The New Year was dramatically ushered in at the Jazz Standard on January 2nd when Gretchen Parlato and her band wowed an SRO audience with some of the most prescient music of the season. No vocalist of recent vintage has garnered more acclaim than the brilliant chanteuse, transplanted from L.A. to Gotham awhile back. Grammy nominations, critical commendation from writers and musicians ("A singer with a deep, almost magical connection to the music." Herbie Hancock, "There's no one out there like Gretchen" Wayne Shorter) keep rolling in and deservedly so.
Appearing with her recording/ touring group (Marcel Camargoguitar/ musical director, Artyom Manukyan: cellist, Leo Costa: percussion), Parlato unveiled her Brazilian/jazz/classical repertoire with revolutionary insight and unmitigated command. In "Magnus" she revealed her melodic geomancy, and in "Wonderful" she uncovered playful instrumental musicality.... The best was yet to come. In "Bach Minuet" she counterpointed Camargo's guitar lines and Manukyan's bowings with innovative timbre and a pitch control equal to the vibrational accuracy in a physics lab -the latter spectacle scatted in the unending trademark Bach allegretto passages.

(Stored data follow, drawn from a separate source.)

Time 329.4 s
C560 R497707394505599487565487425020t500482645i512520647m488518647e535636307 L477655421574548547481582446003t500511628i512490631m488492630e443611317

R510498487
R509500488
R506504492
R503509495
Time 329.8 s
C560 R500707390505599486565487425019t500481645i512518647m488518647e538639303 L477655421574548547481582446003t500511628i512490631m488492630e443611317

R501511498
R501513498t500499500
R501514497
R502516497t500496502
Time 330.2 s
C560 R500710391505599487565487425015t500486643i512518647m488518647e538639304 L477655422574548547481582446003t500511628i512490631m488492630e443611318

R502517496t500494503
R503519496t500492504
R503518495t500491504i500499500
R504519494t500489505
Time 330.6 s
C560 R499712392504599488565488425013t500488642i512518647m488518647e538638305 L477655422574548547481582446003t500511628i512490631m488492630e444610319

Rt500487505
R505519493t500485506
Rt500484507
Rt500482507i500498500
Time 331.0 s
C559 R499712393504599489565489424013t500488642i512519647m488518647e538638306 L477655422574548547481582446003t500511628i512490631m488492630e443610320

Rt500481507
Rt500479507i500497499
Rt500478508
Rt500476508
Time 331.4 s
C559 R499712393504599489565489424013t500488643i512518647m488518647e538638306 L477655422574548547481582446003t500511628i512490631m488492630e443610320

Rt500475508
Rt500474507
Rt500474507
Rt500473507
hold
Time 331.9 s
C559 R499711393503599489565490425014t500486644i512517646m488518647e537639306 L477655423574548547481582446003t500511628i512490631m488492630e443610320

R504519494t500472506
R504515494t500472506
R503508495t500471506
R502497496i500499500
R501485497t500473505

Superb jazz vocalists are rare. But rarer still are artists that transform the music itself. The great transformersHoliday, Fitzgerald, Vaughan, Carter and others left the stage long ago. When you see and hear Gretchen Parlato you will recall the magic of those jazz mistresses of yore and instantly realize, as have jazz cognoscenti everywhere, that that level of magic is with us once again.